Perdebatan mengenai MBG tidak dapat dilepaskan dari besarnya anggaran yang dibutuhkan untuk menjalankan program tersebut.
Sejumlah kalangan menilai pemerintah perlu memastikan penggunaan dana negara dilakukan secara efisien dan transparan. Kritik itu pula yang menjadi salah satu alasan mahasiswa mengangkat isu MBG dalam demonstrasi yang digelar di kawasan Bundaran HI, Jakarta Pusat.
Dalam aksi tersebut, mahasiswa menyampaikan lima tuntutan kepada pemerintah.

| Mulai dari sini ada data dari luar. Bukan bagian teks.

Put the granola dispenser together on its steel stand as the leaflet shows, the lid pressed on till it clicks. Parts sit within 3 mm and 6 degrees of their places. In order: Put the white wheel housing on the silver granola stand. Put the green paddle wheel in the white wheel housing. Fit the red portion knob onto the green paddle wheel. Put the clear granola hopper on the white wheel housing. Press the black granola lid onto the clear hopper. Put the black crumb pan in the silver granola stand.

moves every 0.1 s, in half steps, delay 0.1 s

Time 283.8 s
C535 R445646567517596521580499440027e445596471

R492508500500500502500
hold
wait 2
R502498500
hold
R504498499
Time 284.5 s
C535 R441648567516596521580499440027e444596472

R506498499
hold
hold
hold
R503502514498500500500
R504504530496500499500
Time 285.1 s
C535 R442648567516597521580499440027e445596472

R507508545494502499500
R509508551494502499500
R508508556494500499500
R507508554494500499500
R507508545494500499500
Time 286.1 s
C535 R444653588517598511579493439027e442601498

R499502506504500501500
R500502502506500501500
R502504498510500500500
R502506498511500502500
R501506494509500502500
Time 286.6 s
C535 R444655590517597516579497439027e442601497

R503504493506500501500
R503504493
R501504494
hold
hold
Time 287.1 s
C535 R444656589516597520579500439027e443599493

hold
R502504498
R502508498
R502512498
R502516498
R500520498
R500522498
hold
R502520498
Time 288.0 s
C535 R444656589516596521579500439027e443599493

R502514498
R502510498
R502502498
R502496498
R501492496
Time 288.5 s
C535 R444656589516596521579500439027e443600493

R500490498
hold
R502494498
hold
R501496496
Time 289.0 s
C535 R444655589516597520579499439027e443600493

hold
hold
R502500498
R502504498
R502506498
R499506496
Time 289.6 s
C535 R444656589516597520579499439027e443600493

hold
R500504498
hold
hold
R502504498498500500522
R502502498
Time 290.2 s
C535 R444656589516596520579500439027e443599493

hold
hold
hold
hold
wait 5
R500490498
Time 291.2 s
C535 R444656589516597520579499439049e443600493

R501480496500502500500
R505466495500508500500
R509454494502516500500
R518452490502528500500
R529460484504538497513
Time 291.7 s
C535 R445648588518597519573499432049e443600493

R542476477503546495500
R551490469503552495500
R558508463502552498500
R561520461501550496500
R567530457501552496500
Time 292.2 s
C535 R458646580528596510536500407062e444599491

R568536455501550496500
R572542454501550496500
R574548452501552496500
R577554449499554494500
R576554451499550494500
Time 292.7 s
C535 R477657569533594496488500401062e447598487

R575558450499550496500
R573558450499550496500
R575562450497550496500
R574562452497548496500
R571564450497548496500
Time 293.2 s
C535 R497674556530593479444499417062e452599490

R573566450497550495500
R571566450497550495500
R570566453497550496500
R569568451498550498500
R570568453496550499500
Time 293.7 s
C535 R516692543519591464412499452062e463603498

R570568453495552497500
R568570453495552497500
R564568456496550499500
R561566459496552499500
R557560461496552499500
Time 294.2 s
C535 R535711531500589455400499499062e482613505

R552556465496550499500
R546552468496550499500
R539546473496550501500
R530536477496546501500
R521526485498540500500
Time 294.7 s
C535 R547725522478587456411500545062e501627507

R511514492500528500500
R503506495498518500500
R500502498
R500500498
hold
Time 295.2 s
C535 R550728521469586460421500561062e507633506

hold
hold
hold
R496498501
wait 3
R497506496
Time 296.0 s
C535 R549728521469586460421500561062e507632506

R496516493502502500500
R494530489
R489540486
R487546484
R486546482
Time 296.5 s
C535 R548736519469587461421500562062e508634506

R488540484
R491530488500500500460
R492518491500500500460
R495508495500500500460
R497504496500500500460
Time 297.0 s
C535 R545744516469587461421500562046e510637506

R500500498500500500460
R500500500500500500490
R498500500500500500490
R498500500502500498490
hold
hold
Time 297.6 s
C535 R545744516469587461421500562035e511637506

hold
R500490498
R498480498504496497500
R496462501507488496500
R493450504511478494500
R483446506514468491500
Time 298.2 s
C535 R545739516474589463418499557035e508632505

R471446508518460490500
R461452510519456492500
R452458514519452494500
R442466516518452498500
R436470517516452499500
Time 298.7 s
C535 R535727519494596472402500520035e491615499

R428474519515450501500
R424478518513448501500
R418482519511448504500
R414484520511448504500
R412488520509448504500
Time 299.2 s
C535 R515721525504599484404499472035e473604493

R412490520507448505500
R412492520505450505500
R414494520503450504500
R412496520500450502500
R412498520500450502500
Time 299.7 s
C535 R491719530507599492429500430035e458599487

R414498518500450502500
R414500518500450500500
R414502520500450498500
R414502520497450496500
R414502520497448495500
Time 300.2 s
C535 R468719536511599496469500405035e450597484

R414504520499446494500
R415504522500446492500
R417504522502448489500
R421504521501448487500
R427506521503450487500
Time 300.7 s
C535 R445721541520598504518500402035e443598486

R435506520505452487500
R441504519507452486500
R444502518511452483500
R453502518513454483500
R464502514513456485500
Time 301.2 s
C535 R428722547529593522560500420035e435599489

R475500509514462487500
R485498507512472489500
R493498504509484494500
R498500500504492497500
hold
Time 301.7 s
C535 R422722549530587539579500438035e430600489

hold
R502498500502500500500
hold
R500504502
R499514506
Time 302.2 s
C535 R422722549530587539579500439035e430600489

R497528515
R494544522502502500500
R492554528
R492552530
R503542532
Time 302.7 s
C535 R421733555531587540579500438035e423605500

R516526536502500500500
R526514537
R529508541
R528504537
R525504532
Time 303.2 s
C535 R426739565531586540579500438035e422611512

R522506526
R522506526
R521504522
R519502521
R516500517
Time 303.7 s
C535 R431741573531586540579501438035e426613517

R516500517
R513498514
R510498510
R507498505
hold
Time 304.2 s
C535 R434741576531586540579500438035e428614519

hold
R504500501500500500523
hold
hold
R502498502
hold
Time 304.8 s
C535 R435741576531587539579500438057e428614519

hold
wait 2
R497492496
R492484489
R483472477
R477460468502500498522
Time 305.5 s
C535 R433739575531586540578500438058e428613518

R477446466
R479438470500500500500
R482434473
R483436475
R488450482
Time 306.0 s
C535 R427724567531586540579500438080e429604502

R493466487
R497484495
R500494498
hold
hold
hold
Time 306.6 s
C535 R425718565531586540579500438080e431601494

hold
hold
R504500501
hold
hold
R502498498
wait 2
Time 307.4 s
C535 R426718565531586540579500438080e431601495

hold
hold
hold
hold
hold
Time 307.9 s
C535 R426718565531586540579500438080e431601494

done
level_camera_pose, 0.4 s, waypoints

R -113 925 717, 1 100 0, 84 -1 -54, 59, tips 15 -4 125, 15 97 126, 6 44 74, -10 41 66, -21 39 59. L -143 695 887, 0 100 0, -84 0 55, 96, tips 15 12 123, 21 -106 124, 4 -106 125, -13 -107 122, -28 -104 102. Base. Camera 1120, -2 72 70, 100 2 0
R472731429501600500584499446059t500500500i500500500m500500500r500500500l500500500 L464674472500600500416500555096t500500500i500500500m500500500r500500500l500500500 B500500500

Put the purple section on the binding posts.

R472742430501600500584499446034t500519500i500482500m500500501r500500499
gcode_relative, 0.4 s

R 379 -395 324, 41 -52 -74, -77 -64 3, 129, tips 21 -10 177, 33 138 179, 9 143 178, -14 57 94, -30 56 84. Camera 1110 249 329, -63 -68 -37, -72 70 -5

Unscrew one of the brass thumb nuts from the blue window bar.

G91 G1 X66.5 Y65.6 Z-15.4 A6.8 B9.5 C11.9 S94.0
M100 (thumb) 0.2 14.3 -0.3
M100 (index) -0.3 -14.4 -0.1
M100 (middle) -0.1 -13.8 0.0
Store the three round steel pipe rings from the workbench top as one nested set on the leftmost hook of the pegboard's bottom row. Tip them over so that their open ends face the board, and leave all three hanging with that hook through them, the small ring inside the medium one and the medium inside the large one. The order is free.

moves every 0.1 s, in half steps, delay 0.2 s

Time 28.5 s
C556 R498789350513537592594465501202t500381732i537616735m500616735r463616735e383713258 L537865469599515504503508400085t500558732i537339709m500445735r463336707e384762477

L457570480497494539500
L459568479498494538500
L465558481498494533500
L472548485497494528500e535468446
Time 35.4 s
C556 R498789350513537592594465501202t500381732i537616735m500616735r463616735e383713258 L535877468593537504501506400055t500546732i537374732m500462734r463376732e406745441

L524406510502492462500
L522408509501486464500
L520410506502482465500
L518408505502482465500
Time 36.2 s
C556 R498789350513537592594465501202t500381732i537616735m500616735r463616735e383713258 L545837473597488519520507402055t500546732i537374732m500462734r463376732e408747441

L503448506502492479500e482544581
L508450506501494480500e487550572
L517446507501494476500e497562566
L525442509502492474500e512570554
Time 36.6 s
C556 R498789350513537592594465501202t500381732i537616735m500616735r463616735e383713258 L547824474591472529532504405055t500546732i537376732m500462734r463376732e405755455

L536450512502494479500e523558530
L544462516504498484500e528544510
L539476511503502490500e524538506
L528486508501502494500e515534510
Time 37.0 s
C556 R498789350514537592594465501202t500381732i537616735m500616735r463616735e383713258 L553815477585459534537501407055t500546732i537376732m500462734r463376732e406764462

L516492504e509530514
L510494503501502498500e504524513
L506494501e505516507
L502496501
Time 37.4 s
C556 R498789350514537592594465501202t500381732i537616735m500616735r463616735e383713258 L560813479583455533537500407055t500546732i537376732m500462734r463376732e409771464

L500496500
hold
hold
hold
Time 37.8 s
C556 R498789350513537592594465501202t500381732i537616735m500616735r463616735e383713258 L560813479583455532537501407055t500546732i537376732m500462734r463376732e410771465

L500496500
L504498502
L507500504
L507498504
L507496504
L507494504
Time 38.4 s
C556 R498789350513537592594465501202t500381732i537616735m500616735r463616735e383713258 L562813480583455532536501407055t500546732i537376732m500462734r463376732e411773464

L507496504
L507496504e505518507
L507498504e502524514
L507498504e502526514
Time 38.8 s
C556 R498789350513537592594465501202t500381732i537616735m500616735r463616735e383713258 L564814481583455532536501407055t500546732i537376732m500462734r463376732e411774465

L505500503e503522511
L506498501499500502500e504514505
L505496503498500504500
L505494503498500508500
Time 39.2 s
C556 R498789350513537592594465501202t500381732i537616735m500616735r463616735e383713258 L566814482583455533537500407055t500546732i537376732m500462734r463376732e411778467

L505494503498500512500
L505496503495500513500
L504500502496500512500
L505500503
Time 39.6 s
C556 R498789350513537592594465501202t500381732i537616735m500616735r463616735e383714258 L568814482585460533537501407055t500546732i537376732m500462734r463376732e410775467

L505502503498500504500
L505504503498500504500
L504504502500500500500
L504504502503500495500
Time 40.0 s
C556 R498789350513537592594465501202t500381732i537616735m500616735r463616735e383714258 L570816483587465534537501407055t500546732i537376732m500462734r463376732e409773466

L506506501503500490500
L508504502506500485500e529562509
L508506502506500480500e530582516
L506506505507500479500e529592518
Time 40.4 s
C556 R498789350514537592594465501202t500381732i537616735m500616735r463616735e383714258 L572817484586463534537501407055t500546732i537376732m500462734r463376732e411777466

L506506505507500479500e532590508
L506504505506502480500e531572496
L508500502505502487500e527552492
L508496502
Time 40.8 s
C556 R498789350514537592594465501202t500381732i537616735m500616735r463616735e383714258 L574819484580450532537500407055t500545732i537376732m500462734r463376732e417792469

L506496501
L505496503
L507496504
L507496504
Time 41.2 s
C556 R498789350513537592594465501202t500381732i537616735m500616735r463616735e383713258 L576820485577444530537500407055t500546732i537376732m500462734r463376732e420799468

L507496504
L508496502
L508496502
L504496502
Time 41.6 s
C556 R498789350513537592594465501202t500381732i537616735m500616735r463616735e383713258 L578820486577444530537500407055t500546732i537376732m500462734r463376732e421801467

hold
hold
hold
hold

Selain meminta penghentian program MBG dan pembangunan Koperasi Desa Merah Putih, mereka juga menyoroti penggunaan APBN, harga kebutuhan pokok dan bahan bakar minyak, isu militerisme di ranah sipil, serta meminta pemerintah lebih terbuka dalam mengakui kesalahan kebijakan.
Namun pemerintah berpandangan bahwa evaluasi dan perbaikan merupakan solusi yang lebih tepat dibanding penghentian total program.
Terlebih, manfaat MBG dinilai telah dirasakan oleh banyak penerima di berbagai daerah, khususnya anak-anak sekolah yang kini memperoleh akses makanan bergizi secara lebih rutin.
Ke depan, keberhasilan program ini akan sangat bergantung pada kemampuan pemerintah memperkuat pengawasan, meningkatkan transparansi, serta memastikan setiap rupiah anggaran benar-benar menghasilkan dampak nyata bagi masyarakat.
Dengan evaluasi yang sedang berlangsung, pemerintah berharap MBG dapat terus berjalan sambil mengalami penyempurnaan sehingga tujuan besar membangun generasi yang lebih sehat dan berkualitas dapat tercapai.